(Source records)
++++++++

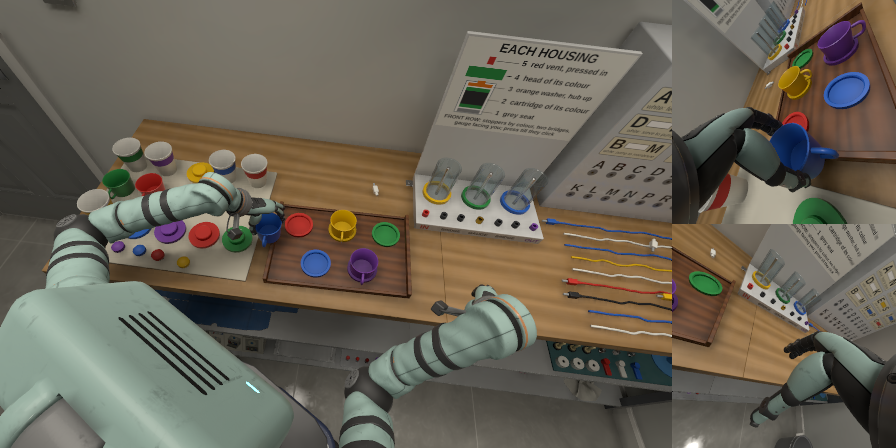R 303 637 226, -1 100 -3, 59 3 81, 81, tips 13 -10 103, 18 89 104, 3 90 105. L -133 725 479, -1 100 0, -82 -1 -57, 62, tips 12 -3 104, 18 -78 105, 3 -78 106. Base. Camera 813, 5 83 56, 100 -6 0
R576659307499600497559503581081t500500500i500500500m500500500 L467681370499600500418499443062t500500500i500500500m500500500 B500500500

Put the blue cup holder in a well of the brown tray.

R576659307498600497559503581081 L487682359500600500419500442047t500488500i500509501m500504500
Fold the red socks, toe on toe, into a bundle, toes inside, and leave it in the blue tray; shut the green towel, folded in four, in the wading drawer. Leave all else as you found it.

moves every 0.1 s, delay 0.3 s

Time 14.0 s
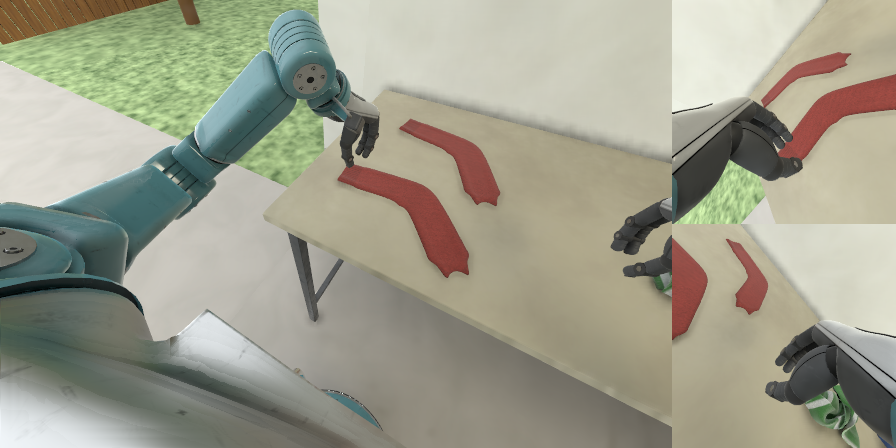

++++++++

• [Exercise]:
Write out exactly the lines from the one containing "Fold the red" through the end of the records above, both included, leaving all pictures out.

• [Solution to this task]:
Fold the red socks, toe on toe, into a bundle, toes inside, and leave it in the blue tray; shut the green towel, folded in four, in the wading drawer. Leave all else as you found it.

moves every 0.1 s, delay 0.3 s

Time 14.0 s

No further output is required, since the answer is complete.